Scene: The nurse in knee deep in paperwork, the patient is transferred to the Rehab unit at exactly 1503 (shift changing time) Pt is in room, CNA goes in, followed by nurse who is grabbing the admit kit.

CNA: Hey! HE dosent look good

Nurse: Geez...(A choice word uttered here and there as code is called on phone, sounds overhead, CPR started with the Aide on ambu, and the nurse on compressions)

ENTIRE FLOOR STAFF: (Stampede to room, code cart barreling people outta the way)

Beep Beep! Get outta the way!!!

Nurse: please make it... I still need a history out of you...

MEDICAL CODE TEAM: (Barrel into room, take over the CPR and the code... The ADN is pushing the meds as needed, and a conversation ensues between the aide and the nurse...)

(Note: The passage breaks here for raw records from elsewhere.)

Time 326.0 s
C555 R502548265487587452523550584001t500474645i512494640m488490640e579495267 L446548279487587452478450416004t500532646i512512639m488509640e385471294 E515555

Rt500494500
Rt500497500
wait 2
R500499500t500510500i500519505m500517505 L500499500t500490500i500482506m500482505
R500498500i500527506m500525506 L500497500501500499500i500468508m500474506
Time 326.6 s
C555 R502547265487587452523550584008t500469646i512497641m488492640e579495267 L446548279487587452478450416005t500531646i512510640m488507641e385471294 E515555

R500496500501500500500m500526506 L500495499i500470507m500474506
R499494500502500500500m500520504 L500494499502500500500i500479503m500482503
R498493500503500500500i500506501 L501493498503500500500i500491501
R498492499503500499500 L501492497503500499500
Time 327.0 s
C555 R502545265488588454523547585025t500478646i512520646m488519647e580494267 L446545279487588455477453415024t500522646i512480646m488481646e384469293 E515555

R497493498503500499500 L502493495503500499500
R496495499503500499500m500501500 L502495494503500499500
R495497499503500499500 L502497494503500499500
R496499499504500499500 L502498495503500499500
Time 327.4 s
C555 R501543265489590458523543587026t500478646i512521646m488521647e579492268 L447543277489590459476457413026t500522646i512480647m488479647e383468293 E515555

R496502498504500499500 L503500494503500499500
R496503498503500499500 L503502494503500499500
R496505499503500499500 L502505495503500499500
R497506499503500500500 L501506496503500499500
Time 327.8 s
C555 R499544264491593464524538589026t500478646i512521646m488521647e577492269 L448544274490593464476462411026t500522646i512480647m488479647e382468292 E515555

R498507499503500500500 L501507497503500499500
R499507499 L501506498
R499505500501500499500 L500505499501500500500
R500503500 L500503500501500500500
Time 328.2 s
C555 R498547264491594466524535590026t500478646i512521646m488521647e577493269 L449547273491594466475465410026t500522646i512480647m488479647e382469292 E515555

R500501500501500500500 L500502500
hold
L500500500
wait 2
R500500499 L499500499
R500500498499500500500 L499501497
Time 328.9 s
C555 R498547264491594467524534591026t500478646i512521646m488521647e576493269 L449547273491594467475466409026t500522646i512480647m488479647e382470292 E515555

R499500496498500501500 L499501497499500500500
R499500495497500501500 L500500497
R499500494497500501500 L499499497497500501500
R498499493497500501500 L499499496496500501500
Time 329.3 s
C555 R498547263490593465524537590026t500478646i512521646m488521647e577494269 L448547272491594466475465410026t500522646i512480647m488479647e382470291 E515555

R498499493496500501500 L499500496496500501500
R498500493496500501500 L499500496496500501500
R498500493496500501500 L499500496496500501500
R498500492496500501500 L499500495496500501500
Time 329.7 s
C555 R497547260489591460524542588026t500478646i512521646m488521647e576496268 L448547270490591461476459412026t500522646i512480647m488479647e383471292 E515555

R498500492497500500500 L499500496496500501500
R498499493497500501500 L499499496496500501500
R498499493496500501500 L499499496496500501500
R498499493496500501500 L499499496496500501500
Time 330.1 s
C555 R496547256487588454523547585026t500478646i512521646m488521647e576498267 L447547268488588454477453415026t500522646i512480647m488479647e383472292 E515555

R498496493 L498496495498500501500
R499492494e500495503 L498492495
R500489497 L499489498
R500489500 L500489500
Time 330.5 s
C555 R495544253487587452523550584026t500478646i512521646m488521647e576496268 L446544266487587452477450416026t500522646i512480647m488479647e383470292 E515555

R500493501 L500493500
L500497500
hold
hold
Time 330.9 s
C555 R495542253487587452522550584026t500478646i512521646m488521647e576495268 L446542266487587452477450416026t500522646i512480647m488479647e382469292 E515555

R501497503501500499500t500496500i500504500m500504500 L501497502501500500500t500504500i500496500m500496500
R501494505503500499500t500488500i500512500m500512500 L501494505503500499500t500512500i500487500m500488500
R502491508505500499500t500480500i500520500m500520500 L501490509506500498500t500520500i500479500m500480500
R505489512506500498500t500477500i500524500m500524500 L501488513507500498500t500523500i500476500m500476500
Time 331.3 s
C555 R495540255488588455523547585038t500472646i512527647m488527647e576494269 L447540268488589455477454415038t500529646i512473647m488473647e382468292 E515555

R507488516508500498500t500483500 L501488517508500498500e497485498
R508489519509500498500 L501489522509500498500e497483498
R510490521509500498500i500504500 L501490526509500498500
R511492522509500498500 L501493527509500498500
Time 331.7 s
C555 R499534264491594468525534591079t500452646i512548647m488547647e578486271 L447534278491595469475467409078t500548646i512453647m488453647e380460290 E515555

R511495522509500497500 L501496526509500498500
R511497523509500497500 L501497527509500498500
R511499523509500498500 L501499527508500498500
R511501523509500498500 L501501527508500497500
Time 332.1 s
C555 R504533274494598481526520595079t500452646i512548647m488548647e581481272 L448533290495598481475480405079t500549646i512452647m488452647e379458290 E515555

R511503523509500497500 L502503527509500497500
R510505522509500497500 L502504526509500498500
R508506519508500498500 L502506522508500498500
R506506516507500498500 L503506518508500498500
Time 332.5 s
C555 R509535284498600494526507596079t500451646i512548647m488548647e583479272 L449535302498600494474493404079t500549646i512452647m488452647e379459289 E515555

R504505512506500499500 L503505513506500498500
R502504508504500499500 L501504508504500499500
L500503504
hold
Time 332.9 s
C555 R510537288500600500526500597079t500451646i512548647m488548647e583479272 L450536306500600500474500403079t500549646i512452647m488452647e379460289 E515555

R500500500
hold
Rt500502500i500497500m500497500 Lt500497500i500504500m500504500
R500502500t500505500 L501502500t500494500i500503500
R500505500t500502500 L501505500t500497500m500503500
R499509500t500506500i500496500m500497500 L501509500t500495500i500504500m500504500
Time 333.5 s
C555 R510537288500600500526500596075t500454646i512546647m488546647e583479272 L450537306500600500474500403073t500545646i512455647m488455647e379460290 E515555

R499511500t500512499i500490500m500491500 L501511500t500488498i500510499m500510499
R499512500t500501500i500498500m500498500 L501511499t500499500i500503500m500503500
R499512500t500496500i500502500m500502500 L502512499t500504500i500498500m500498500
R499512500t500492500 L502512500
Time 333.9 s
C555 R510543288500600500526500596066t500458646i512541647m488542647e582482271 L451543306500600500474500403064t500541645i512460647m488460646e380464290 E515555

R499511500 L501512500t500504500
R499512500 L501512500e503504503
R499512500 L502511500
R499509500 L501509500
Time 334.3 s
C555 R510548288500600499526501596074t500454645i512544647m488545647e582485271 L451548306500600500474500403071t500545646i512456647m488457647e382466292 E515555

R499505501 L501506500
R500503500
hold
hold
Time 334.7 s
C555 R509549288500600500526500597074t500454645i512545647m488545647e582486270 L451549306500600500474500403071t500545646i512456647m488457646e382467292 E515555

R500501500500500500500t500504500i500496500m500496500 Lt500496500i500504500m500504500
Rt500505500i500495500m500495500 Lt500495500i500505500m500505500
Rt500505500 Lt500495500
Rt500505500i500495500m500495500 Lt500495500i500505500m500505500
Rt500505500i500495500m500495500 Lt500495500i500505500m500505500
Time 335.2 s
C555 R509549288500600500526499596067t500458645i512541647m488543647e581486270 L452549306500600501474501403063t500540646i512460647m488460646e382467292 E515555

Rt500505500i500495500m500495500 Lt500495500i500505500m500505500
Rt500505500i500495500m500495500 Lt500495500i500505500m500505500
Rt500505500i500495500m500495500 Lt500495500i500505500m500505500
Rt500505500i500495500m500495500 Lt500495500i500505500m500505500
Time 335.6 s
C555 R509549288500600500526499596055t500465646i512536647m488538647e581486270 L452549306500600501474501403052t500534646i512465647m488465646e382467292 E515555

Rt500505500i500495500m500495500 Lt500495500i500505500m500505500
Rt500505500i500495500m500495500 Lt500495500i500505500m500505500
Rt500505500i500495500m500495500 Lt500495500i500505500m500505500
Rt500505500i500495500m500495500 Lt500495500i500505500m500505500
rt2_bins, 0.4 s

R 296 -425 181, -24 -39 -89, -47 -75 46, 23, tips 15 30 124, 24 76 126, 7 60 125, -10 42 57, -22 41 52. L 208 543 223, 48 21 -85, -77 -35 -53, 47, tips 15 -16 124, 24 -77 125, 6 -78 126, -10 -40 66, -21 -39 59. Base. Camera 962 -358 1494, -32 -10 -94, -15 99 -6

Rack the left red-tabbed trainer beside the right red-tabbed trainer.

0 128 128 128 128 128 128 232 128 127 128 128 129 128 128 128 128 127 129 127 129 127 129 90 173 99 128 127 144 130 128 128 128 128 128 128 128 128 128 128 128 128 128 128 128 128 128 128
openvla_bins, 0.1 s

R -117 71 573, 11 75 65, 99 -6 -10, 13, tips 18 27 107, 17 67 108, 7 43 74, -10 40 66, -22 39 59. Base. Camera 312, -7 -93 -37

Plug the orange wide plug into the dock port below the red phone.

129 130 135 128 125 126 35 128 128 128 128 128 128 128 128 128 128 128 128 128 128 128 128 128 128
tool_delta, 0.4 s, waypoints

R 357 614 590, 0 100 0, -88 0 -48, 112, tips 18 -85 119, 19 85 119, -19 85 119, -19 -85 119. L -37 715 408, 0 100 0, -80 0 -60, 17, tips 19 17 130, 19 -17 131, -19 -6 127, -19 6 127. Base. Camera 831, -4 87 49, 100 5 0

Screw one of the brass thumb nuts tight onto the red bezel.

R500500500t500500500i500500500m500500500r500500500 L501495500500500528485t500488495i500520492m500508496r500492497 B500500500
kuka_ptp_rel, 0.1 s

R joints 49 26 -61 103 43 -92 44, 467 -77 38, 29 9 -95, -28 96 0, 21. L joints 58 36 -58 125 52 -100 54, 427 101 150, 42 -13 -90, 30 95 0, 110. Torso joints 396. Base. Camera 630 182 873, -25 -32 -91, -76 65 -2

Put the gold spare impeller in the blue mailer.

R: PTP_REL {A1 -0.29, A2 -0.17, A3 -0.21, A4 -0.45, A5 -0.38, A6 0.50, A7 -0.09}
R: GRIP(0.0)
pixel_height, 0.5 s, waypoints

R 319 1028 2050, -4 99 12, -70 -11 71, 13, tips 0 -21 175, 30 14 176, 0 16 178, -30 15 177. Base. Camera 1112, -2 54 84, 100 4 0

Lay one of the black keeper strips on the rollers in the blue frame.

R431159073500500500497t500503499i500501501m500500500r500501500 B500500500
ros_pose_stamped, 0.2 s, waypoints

Nurse: Gee, I think the bucket is at his foot

Aide: I wonder if he's in a kicking mood...

Nurse: And here comes the bright light...

Aide: (who happens to be an avid star trek fan...) Cap'n shall we prepare for a celestial d/c?

and so on and on...

I guess you had to be there for its full effect, but on a serious note...

are there any rehab nurses out there who happen to notice that the patients are sicker and sicker?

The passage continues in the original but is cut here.